Beberapa waktu yang lalu, mereka bertemu kembali. Perasaan itu muncul lagi. Teman saya merasa bahwa Didi dan segala hal dalam dirinya, wajahnya, badannya, pengetahuannya, sangatlah memesona. Rasa muak yang dulu pernah ada kemudian sirna. Padahal Didi sudah tak bisa lagi dia miliki saat ini.
Mengapa Didi yang sekarang lebih menarik ketimbang Didi yang dulu? Karena teman saya sudah tidak bisa memiliki Didi. Ada batas antara dia dan Didi. Batas yang dulu belum ada.
Manusia cenderung menginginkan apa yang bukan atau tidak lagi menjadi miliknya. Tidak hanya cinta, tapi juga hal-hal lain. Pernah merasa muak dengan masa SMA dan kuliah yang menjemukan? Pelajaran dan mata kuliah yang membuat pusing? Saat sudah lulus, kita seringkali merindukan masa-masa itu. Apalagi saat kita tahu bahwa dunia kerja ternyata lebih kejam.
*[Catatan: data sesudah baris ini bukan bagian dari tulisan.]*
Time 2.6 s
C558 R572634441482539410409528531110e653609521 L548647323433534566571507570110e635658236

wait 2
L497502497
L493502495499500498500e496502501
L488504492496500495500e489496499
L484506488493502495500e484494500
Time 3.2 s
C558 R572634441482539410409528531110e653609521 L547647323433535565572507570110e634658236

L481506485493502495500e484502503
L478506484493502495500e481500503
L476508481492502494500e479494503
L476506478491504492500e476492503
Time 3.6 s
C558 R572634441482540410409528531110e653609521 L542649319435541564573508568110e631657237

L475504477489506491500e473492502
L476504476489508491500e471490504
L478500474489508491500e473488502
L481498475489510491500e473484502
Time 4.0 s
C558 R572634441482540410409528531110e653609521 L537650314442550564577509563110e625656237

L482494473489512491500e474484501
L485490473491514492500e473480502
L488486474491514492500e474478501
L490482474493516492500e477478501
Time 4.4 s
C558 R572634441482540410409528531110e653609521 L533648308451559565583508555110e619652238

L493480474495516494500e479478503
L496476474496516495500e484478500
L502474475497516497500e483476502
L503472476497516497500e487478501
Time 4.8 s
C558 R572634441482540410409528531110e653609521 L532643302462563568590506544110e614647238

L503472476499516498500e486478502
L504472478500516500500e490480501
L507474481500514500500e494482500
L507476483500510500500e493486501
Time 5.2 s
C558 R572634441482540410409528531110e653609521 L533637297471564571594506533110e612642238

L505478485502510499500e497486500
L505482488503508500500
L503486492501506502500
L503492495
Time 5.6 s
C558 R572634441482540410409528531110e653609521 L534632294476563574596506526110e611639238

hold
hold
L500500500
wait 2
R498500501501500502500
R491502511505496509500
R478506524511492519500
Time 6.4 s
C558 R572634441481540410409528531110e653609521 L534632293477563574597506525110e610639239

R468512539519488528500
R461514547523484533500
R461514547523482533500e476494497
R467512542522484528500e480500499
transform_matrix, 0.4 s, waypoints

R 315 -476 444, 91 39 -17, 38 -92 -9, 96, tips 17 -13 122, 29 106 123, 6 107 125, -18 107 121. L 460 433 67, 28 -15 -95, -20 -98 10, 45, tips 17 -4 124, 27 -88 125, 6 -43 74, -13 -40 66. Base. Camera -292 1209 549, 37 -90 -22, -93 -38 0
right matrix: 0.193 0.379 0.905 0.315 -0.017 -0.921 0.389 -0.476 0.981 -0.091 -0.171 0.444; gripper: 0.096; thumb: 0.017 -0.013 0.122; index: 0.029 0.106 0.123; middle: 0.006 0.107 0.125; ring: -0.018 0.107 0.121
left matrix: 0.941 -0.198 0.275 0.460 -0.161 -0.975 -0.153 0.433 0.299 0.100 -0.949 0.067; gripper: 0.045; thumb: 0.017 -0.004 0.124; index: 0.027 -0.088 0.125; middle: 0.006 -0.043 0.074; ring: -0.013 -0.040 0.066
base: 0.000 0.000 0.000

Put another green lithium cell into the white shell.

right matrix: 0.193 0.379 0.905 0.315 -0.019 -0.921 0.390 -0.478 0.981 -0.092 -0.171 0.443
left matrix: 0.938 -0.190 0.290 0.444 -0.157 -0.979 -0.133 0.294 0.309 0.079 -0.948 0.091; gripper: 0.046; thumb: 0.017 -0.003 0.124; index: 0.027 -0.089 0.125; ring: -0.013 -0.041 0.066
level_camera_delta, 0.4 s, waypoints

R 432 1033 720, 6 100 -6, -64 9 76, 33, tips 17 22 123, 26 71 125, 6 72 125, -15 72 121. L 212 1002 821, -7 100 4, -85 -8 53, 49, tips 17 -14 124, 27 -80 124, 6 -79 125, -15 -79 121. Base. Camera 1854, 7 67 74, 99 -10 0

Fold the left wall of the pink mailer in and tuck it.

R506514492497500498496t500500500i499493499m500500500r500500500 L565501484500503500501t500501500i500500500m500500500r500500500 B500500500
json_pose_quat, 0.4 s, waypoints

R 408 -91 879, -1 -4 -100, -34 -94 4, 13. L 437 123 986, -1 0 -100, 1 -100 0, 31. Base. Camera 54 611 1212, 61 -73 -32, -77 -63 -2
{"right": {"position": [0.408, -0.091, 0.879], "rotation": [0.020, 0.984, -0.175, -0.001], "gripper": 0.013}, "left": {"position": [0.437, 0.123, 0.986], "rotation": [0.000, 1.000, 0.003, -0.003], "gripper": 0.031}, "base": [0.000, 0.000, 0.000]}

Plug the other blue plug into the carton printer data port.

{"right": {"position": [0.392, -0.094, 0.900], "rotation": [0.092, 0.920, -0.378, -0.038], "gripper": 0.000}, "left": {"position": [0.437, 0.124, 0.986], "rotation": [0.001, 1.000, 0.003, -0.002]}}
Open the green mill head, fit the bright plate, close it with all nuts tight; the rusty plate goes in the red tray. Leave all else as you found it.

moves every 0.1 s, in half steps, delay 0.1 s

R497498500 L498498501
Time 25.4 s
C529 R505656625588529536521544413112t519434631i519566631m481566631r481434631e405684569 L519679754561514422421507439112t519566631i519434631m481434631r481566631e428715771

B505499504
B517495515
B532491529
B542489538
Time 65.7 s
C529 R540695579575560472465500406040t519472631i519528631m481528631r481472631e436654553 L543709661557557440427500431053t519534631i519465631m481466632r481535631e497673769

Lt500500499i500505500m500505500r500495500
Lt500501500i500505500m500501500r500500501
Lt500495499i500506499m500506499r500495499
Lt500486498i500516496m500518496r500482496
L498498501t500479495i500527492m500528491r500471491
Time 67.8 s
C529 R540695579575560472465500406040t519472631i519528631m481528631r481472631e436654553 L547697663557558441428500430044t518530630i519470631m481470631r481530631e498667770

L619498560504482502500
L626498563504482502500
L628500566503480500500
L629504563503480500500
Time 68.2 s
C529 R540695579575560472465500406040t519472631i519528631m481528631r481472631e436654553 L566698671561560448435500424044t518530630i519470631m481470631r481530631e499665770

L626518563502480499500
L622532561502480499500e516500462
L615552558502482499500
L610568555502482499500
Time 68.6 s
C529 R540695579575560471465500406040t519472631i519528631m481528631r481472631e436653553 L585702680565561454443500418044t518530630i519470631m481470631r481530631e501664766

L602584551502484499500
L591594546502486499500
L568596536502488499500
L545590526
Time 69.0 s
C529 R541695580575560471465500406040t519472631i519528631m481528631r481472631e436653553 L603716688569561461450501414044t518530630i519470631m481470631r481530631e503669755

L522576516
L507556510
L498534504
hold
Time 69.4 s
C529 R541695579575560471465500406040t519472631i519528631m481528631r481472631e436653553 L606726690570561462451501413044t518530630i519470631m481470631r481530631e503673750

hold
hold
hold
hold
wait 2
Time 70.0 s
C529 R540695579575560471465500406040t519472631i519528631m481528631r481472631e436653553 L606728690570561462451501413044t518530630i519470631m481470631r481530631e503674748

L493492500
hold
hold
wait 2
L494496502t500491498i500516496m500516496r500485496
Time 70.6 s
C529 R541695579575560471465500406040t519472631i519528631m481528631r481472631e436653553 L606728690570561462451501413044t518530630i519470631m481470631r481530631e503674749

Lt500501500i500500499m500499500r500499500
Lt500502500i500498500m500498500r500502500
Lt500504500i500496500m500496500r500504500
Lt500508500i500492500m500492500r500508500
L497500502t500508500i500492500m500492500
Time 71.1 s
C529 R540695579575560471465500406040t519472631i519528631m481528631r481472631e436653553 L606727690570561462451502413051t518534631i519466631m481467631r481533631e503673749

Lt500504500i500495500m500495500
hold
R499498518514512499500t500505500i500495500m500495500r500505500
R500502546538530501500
Apakah kalian juga pernah merasa bosan dengan hidup kalian? Keseharian terasa menjemukan? Coba rasakan penjara. Fungsi penjara, bukanlah hanya untuk menghalau para penjahat untuk kembali ke tengah masyarakat. Penjara, juga berfungsi sebagai media pemberi efek jera. Manusia tidak akan menghargai kebebasan sampai kebebasan itu hilang. Untuk itu, tak mengherankan apabila beberapa waktu lalu para tahanan di Lembaga Pemasyarakatan Pekanbaru kabur berbondong-bondong saat ada kesempatan. Kebebasan adalah sebuah hal yang berharga bagi mereka. Padahal, kalau mereka tidak pernah dipenjara, belum tentu mereka suka dengan kebebasan itu sendiri. Banyak orang yang muak dengan dunia luar dan selalu ingin mendekam di rumah. Tentu saja, orang itu bukanlah para tahanan penjara.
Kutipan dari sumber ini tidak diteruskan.